They're amazing because they have memory. They have a memory of state. They remember the temporal dynamics of the data that went through. But the painful thing is that they're really hard to train. Today we'll talk about feed-forward neural networks. So let's look at this example. An example of stacking a few of these neurons together.

Let's think of the task, the basic task now famous using the classification of numbers. You have an image of a number, handwritten number, and your task is given that image to say what number is in that image. Now what is an image? An image is a collection of pixels.

In this case, 28 by 28 pixels. That's a total of 784 numbers. Those numbers are from 0 to 255. And on the left of the network, the size of that input, despite the diagram, is 784 neurons. That's the input. Then comes the hidden layer. It's called the hidden layer because it has no interaction with the input or the output.

It is simply a block used at the core of the computational power of neural networks, is the hidden layer. It's tasked with forming a representation of the data in such a way that it maps from the inputs to the outputs. In this case, there is 15 neurons in the hidden layer.

There is 10 values on the output corresponding to each of the numbers. There's several ways you can build this kind of network and this is what the magic of neural networks is. You can do it a lot of ways. You only really need four outputs to represent values 0 through 9.

But in practice, it seems that having 10 outputs works better. And how do these work? Whenever the input is a 5, the output neuron in charge of the 5 gets really excited and outputs a value that's close to 1, from 0 to 1. Close to 1. And then the other ones get an output of value, hopefully, that's close to 0.

And when they don't, we adjust the weights in such a way that they get closer to 0 and closer to 1, depending on whether it's the correct neuron associated with the picture. We'll talk about the details of this training process more tomorrow when it's more relevant. But what we've discussed just now is the forward pass through the network.

It's the pass when you take the inputs, apply the weights, sum them together, add the bias, produce the output and check which of the outputs produces the highest confidence of the number. Then once those probabilities for each of the numbers is provided, we determine the gradient that's used to punish or reward the weights that resulted in either the correct or the incorrect decisions.

And that's called back propagation. We step backwards through the network applying those punishments or rewards. Because of the smoothness of the activation functions, that is a mathematically efficient operation. That's where the GPUs step in. So far, example of numbers. The ground truth for number 6 looks like the following in the slides.

Y of X equals to a 10-dimensional vector, where only one of them, the 6th value is a 1, the rest are 0. That's the ground truth that comes with the image. The loss function here, the basic loss function is the squared error. Y of X is the ground truth and A is the output of the neural network resulting from the forward pass.

So when you input that number of a 6 and it outputs whatever it outputs, that's A, a 10-dimensional vector. And it's summed over the inputs to produce the squared error. That's our loss function.
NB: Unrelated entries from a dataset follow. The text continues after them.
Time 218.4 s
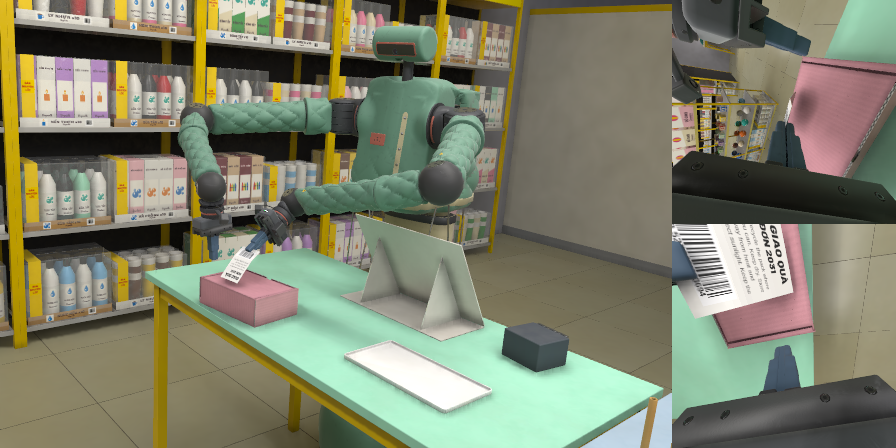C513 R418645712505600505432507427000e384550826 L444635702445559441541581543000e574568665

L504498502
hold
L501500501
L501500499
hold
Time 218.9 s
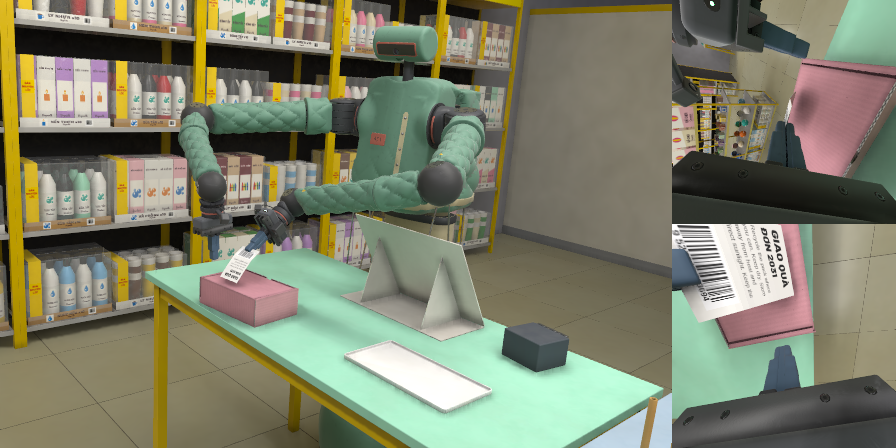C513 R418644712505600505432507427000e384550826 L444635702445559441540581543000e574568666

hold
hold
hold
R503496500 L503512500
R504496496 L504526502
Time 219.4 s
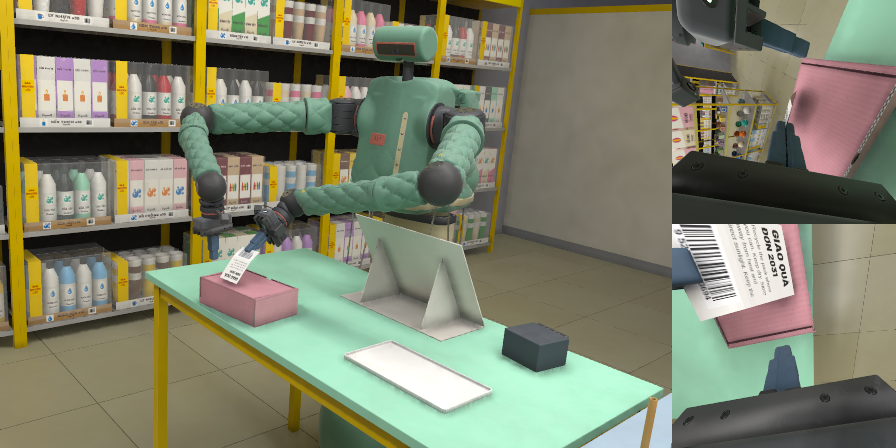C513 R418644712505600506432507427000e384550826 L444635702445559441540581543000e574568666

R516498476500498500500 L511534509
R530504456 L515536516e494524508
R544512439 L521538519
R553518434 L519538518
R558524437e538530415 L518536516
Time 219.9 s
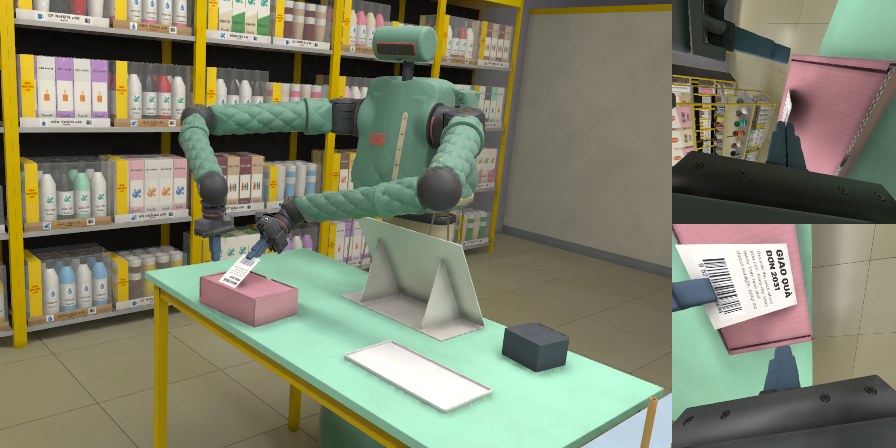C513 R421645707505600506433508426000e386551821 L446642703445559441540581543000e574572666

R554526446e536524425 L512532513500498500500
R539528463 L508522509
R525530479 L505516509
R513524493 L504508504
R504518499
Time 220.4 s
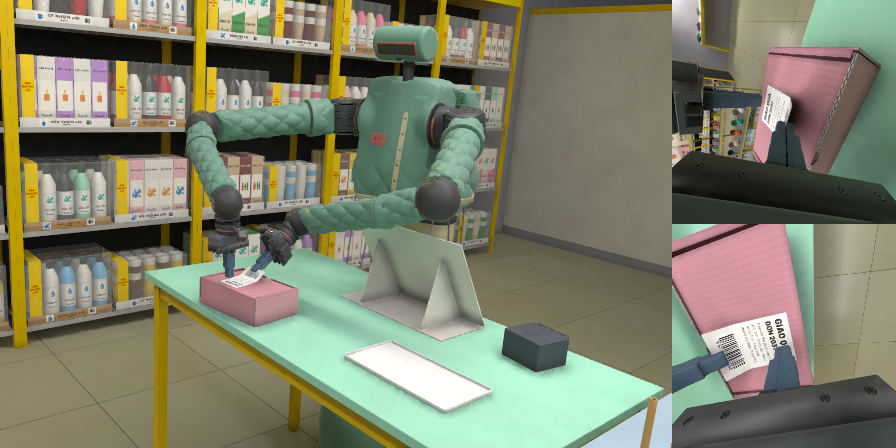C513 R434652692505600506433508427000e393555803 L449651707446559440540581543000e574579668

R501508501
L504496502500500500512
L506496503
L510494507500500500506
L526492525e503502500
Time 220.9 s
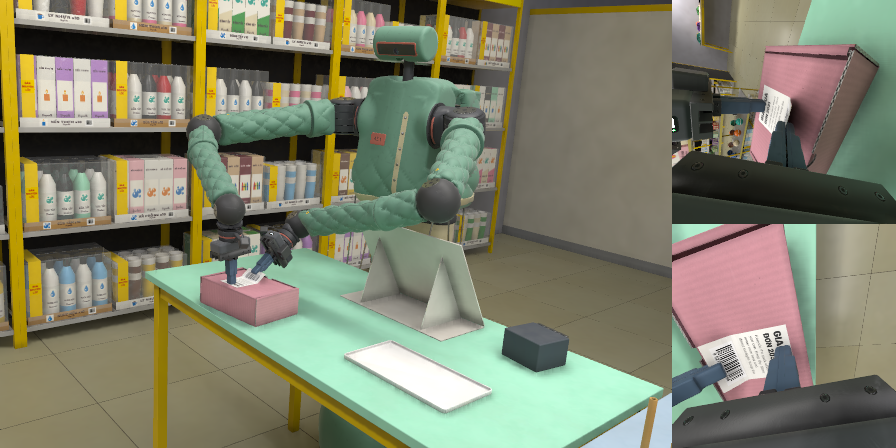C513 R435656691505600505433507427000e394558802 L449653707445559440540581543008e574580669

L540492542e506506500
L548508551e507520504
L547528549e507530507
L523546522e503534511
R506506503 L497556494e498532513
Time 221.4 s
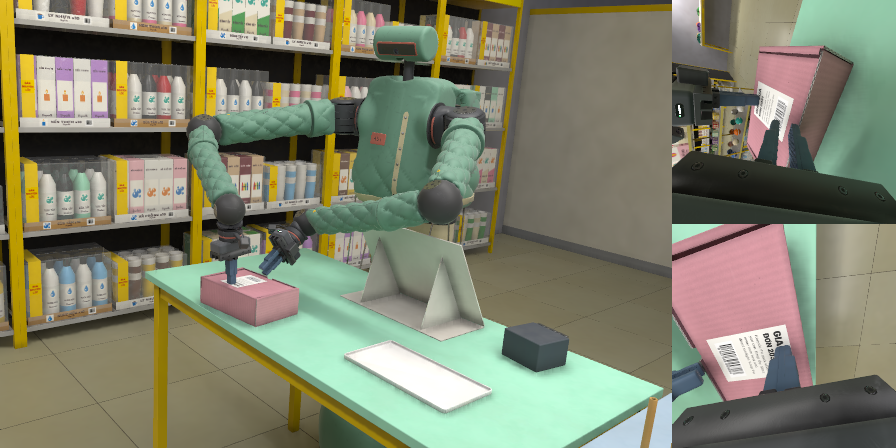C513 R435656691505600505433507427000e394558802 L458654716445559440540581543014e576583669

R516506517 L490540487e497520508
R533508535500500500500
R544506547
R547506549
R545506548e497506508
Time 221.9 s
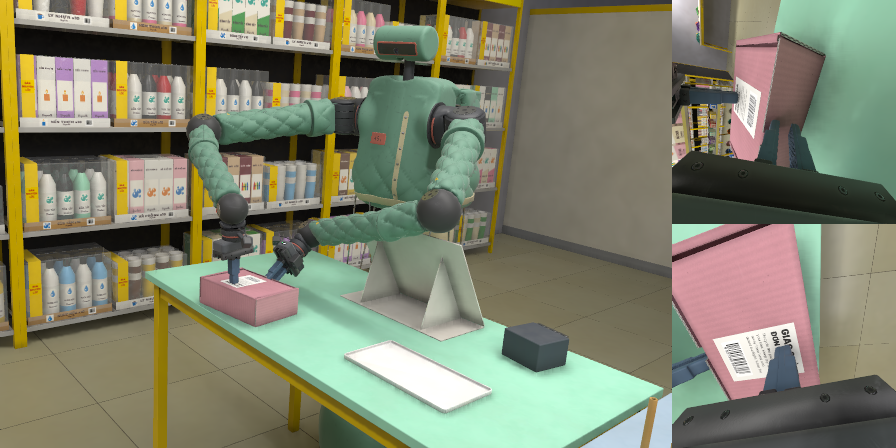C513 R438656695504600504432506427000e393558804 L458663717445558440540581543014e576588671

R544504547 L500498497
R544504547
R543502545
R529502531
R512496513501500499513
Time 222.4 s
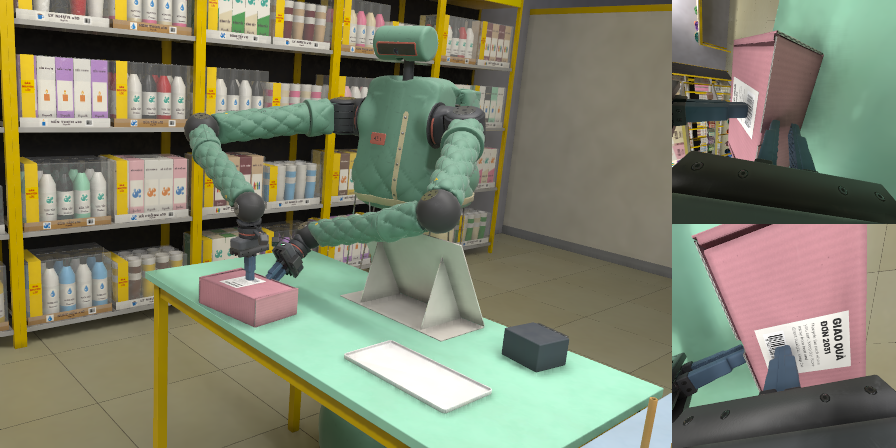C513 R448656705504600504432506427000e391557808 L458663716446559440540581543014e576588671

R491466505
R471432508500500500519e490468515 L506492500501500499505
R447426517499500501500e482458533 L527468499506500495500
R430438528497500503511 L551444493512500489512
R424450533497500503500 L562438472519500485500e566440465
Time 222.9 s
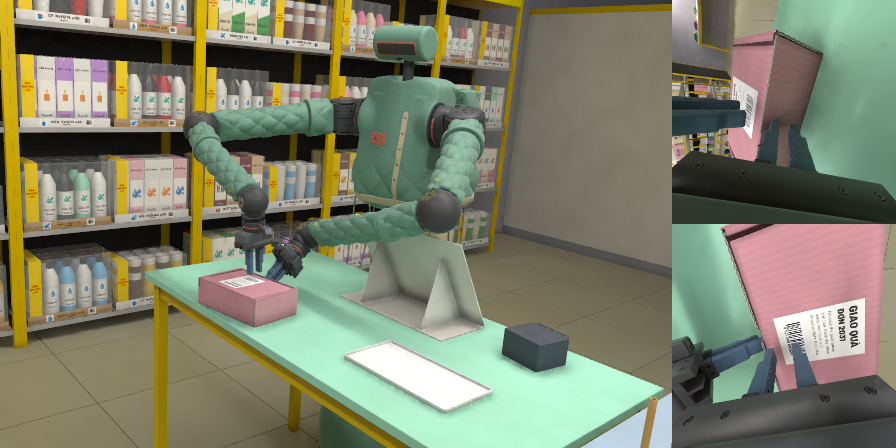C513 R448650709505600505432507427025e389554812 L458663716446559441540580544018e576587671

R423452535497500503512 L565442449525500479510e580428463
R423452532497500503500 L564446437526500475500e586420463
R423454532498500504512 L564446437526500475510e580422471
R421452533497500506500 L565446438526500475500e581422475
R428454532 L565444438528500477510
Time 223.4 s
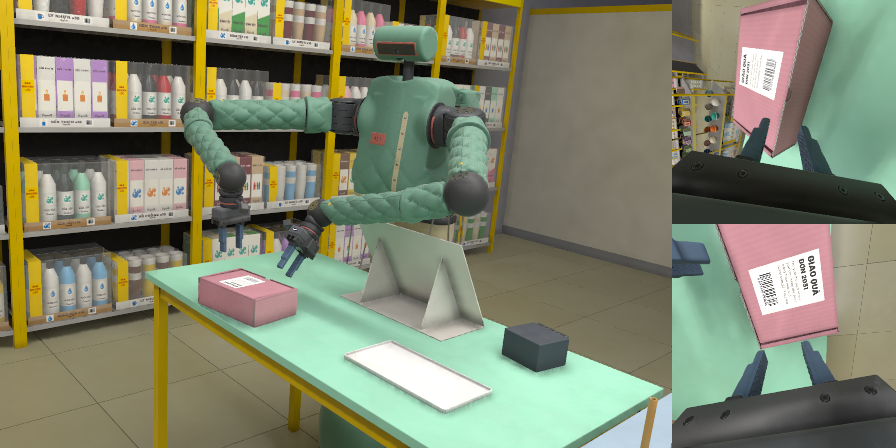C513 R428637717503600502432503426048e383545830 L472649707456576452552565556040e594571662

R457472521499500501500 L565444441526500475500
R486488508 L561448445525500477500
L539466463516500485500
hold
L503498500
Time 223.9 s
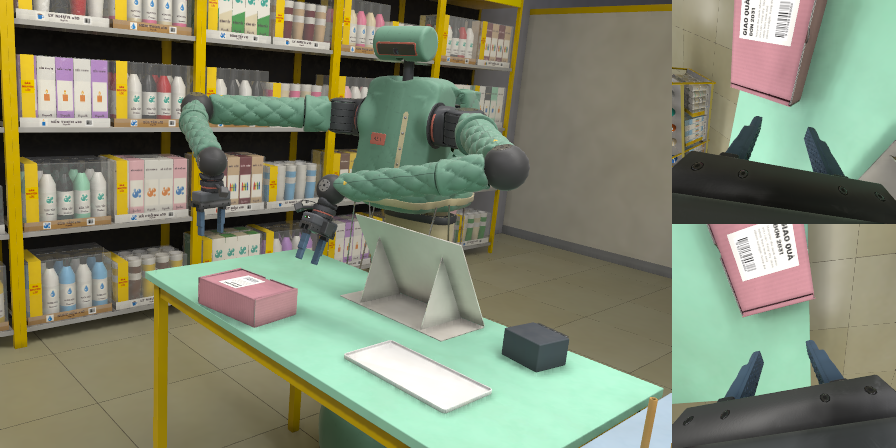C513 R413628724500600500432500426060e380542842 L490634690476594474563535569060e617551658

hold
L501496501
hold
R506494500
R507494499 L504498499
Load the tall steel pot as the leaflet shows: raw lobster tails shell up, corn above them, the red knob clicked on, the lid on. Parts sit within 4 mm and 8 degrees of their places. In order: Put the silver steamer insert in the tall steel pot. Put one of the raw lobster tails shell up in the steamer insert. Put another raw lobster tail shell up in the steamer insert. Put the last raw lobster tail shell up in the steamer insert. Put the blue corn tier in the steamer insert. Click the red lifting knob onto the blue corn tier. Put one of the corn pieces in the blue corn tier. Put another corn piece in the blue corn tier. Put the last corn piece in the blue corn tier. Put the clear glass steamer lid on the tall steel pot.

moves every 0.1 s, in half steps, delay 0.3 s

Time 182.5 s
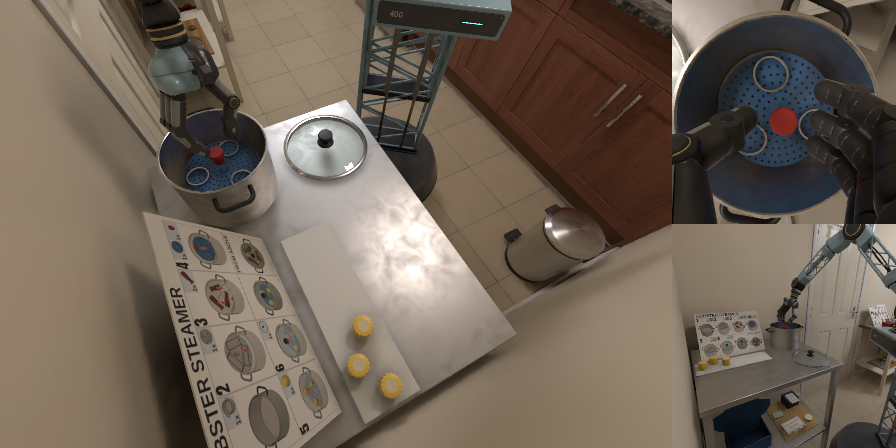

The loss function, the objective function, that's what's used to determine how much to reward or punish the back propagated weights throughout the network.

And the basic operation of optimizing that loss function, of minimizing that loss function is done with various variants of gradient descent. It's hopefully a somewhat smooth function, but it's a highly nonlinear function. This is why we can't prove much about neural networks. It's a highly high-dimensional, highly nonlinear function that's hopefully smooth enough where the gradient descent can find its way to at least a good solution.

And there has to be some stochastic element there that jumps around to ensure that it doesn't get stuck in a local minima of this very complex function. Okay, that's supervised learning. There's inputs, there's outputs, ground truth. That's our comfort zone. Because we're pretty confident, we know what's going on.

All you have to do is just, you have this data set, you train and you train a network on that data set and you can evaluate it, you can write a paper and try to beat a previous paper, it's great. The problem is when you then use that neural network to create an intelligent system that you put out there in the world.

And now that system no longer is working with your data set. It has to exist in this world that's maybe very different from the ground truth. So the takeaway from supervised learning is that neural networks are great memorization. But in a sort of philosophical way, they might not be great at generalizing, at reasoning beyond the specific flavor of data set that they were trained on.

The hope for reinforcement learning is that we can extend the knowledge we gain in a supervised way to the huge world outside where we don't have the ground truth of how to act, of what does, how good a certain state is or how bad a certain state is. This is a kind of brute force reasoning.

And I'll talk about kind of what I mean there. But it feels like it's closer to reasoning as opposed to memorization. That's a good way to think of supervised learning is memorization. You're just studying for an exam. And as many of you know, that doesn't mean you're going to be successful in life just because you get an A.

And so a reinforcement learning agent or just any agent, a human being or any machine existing in this world can operate in the following way from the perspective of the agent. It can execute an action, it can receive an observation resulting from that action in a form of a new state and it can receive a reward or a punishment.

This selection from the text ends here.